Unequivocally Ambiguous

Humorous Stories on Parenting, Culture and Life

The phantom limb sensation of a $100 bill I’ve never owned

by | Oct 12, 2023 | Life | 0 comments

“People don’t really want to be rich,” I told myself as I looked around the empty conference room of this Sheraton in San Diego’s Seaport Village.
It didn’t matter to me.
My mom and I were excited for the seminar to begin.
We waited for the speaker to take center stage, and with every minute that passed, we felt our wallets grow fatter like a phantom limb sensation but in reverse. Our commitment to the ever-providing universe was filling our wallets with money we never had - spiritually at first, of course.
We didn’t need to say it out loud.
This was why we moved to the United States , to learn the secrets of the rich cheaply sold by these generous and trustworthy organizations.
Some Republicans want to build a wall to stop the constant immigration influx. To them, I say, drop pamphlets filled with these secrets over gang-plagued, poverty-stricken areas and watch how quickly immigration concerns become a policy contention of the past.
The speaker finally took the stage.
He wasn’t dressed in a way that made an impression on me. After presenting himself, he addressed this issue by saying that “wealthy people don’t dress up.”
This tip resonated with the audience because we didn’t dress up, except for my mom, who always dresses up.

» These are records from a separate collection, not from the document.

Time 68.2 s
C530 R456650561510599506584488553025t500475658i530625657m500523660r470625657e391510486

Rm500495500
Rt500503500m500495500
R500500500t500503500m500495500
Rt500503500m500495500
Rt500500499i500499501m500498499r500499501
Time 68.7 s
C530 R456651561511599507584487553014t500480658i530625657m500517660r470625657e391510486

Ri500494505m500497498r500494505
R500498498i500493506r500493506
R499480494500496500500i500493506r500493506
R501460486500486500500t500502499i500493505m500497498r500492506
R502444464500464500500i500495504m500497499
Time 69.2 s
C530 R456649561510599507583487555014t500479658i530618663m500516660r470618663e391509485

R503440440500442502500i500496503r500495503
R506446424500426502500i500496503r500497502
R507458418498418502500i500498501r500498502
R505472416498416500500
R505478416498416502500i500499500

The speaker pulled his worn-out brown leather wallet out of his jacket. The wallet was so thick with bills that it looked like it had eaten other wallets for breakfast before getting on the road with the speaker to come to this presentation.

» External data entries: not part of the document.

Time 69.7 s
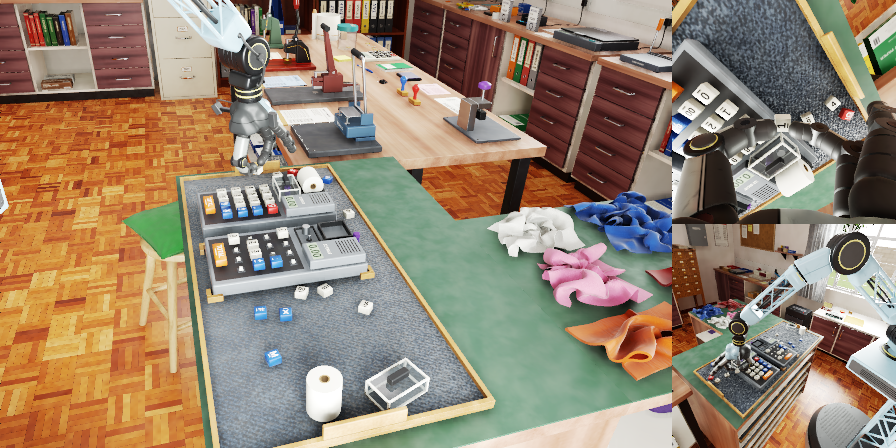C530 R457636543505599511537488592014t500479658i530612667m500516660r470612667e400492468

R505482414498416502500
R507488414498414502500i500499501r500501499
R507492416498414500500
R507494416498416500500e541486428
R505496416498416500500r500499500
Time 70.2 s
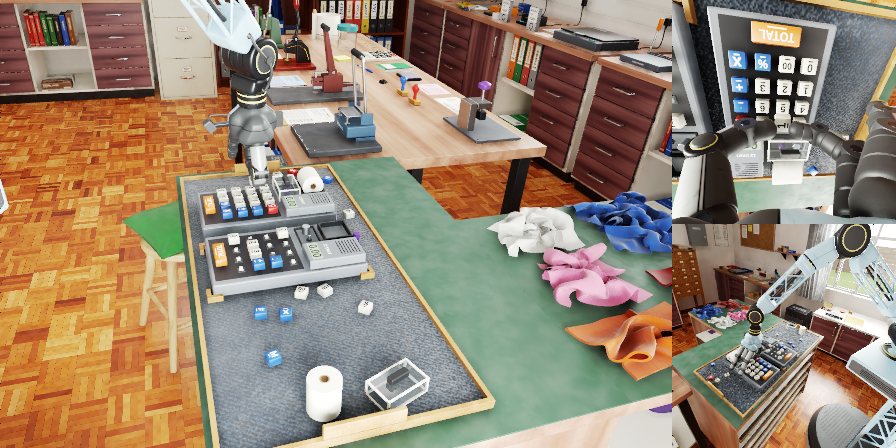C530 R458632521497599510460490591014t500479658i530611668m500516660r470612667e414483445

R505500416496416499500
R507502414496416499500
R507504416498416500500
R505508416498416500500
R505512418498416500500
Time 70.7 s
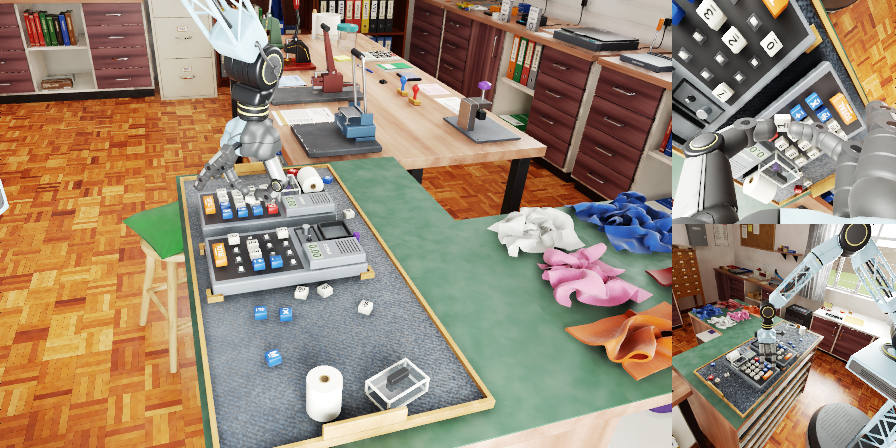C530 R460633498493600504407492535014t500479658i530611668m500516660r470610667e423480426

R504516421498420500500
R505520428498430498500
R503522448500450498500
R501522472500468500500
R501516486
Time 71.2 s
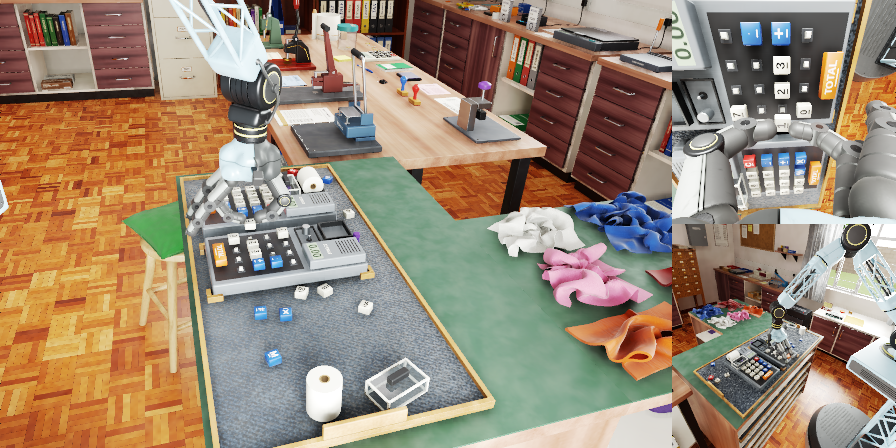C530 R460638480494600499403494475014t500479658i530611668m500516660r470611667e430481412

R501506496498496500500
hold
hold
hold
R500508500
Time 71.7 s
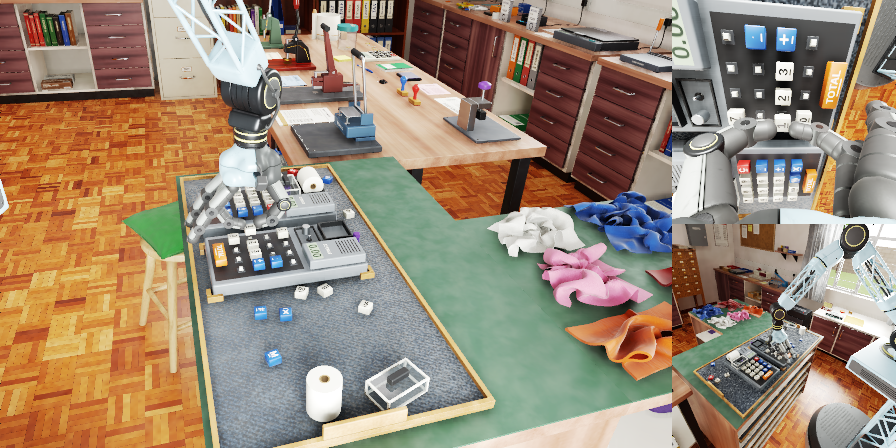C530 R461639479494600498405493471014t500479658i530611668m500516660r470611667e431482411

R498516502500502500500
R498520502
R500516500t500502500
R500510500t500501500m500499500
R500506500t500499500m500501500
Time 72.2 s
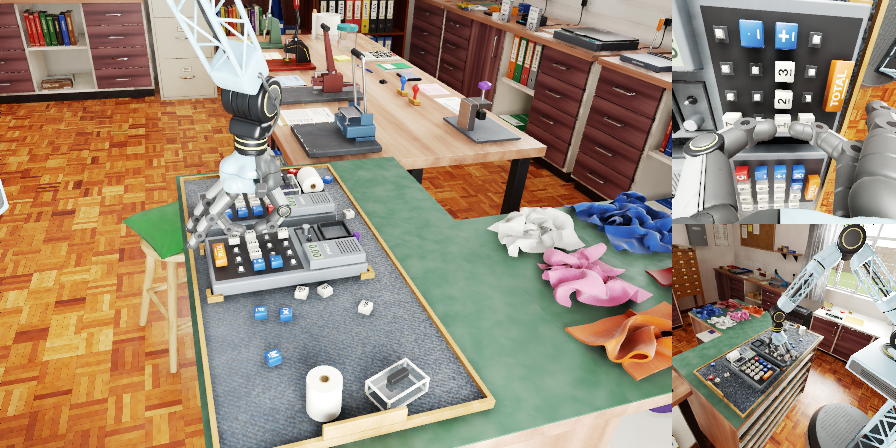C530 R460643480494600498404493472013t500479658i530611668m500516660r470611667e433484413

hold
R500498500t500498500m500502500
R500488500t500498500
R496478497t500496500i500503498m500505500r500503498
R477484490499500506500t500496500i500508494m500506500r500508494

From it, the speaker pulled a $100 bill.
It was impressive.
I would later have more than one of those in my hand after discovering the wonders of paycheck advances, but at that exact moment, I had never had an entire $100 bill in my pocket.
He made a show of telling us the wallet was loaded with other similar denomination bills. From where I was standing, it was hard to see whether the bills were real bills, monopoly bills, or dimensionally accurate newspaper cutouts made to resemble bills.
I couldn’t dwell on that.
When someone tells me they can make me rich, I ignore all red flags.

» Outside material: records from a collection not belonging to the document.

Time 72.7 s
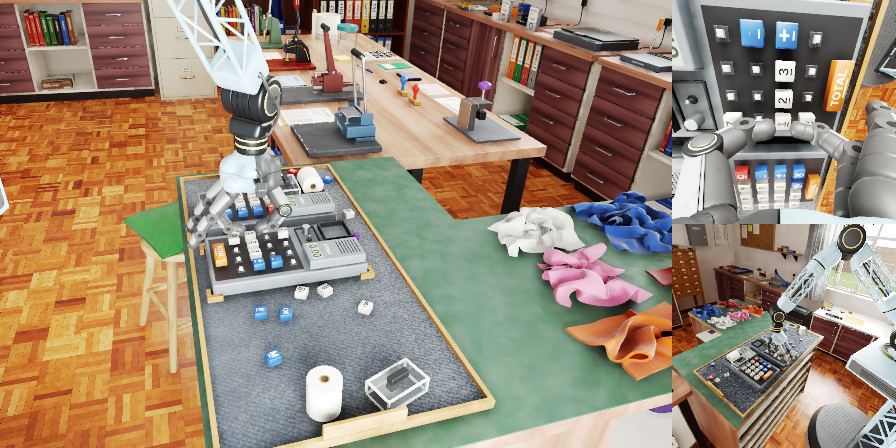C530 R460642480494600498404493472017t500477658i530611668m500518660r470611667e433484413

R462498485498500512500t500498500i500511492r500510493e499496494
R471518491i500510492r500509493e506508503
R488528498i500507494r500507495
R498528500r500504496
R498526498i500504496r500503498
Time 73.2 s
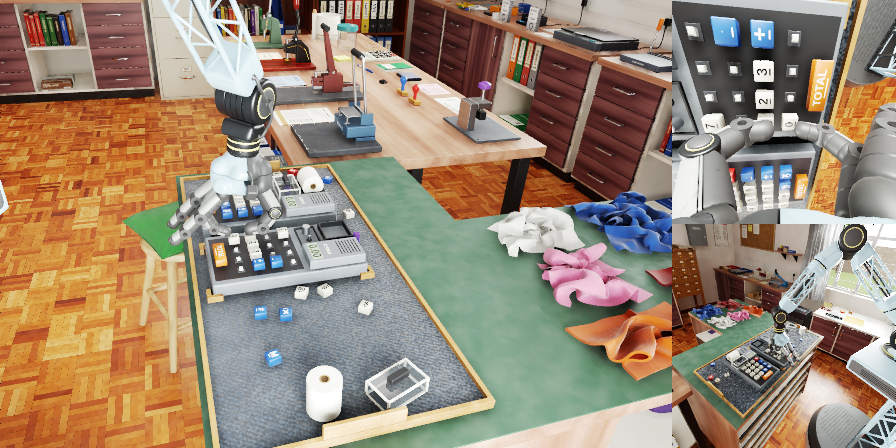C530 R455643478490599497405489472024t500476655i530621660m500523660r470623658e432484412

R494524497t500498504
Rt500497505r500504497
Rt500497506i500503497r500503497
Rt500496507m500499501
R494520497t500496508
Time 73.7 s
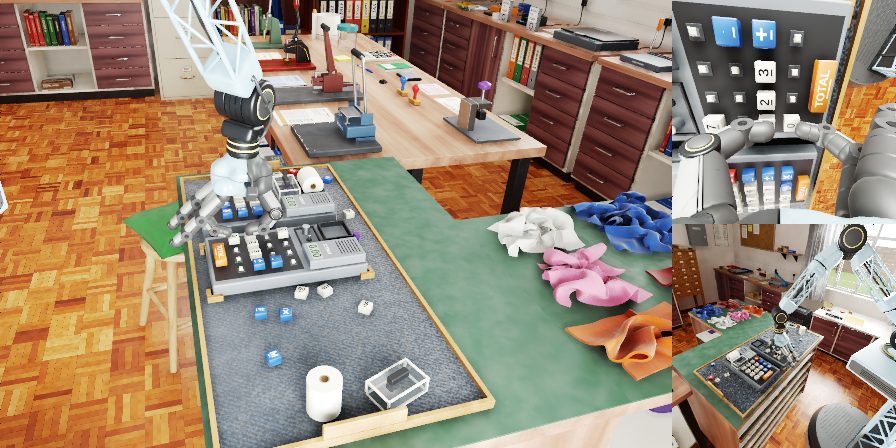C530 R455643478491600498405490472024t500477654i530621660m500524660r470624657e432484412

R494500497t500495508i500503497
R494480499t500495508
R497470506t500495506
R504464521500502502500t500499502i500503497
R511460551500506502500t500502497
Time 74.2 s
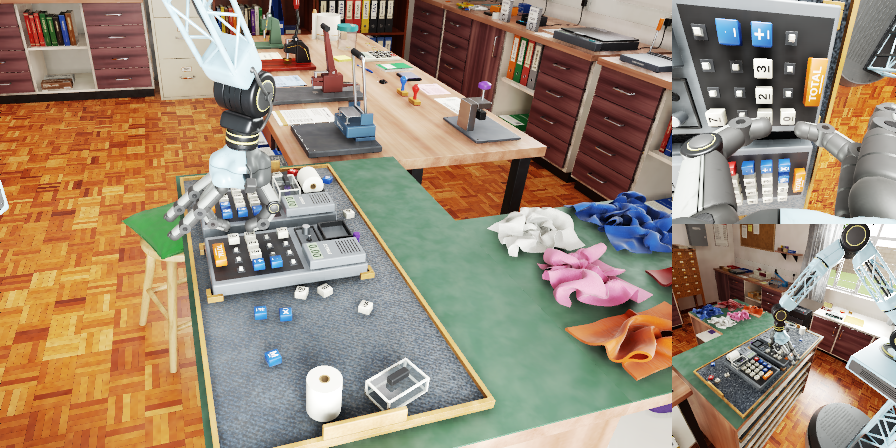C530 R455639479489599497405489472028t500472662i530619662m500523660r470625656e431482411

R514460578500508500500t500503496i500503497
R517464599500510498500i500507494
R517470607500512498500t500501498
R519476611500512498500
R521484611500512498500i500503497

The speaker raised the bill and asked us if we wanted it.
We knew we had to be excited about craving money to be rich, so we responded with a resounding “Yes!” that shook the walls of the entire hotel.
The speaker dropped the bill on the floor and asked if we still wanted it. We still wanted it, so we said yes, understanding this was a lesson on money’s intrinsic value.
It didn’t matter how much you demean money; money was money regardless of where it had been or the emotional abuse it had to sustain.
The speaker picked the bill up and crumbled it. He asked again if we wanted the bill, to which we responded again that we did.
He did magic tricks with it, and we said we wanted it.
He made farting sounds with it, and we said we wanted it.
He licked Franklin’s face, and we said we wanted it.
He made ‘your-mom-is-so-fat’ jokes to the bill, and we said we wanted it.
He went through six more iterations of this exercise. Honestly, at this point, it felt like he was just bragging he had a $100 bill to his name.
I saw one of the participants standing up.
I thought this person was leaving because this exercise was becoming repetitive. I was with him - ten more variations, and I might’ve started thinking about going, too.
But this participant didn’t walk away from the stage but towards it.
He was probably going to check if the speaker was in physiological distress or was going to slap him silly out of the trance.
Instead, he pulled the $100 bill out of the speaker’s hand.
My co-audience member had enough of the charades, and pulling the $100 bill out of the speaker’s hand was his way of saying, “It’s time to move on, Buster. I paid $500 to be here, and I’m done with this.”
But then the speaker said in his booming voice, “There you go, the only person who really wanted the $100 bill.”
“He was the only one that came to get it,” the speaker admonished us, “Now ask yourself why you kept saying you wanted the bill, but you didn’t come for it.”
The exercise proved that, more often than not, human beings are decent. We don’t get up and take money away from people’s hands. We come up with elaborate ruses to do so.
In the audience’s mind, the speaker had established that poor people say things they don’t mean. This was a crucial point because next up the menu were two things he needed people to do.
He needed people to get on the phone with their credit card companies while on the seminar and expand their credit limits. Then, use such credit limit to buy the next course on the ladder–the $10,000 golden platinum best-of-the-line course.
This was the course where they would share the secrets of how to time the market, any market: the real estate market, the futures markets, the Dauchsand’s race market.
That was the real deal.
If rich people knew they were giving these secrets away, there would be hell to pay.
These short introductory seminars were just hors d’oeuvres, an amuse-bouche to amuse our poor people’s mouths. And the next course was the gold caviar reserved only for the ones truly committed to letting the universe make them rich.
Unfortunately, that was the end of the road for me.
I was going to community college and working two jobs to stay afloat, and my mom’s credit card didn’t have that much credit yet.
I would have to wait to pay this benevolent community to tell me what to do with my money.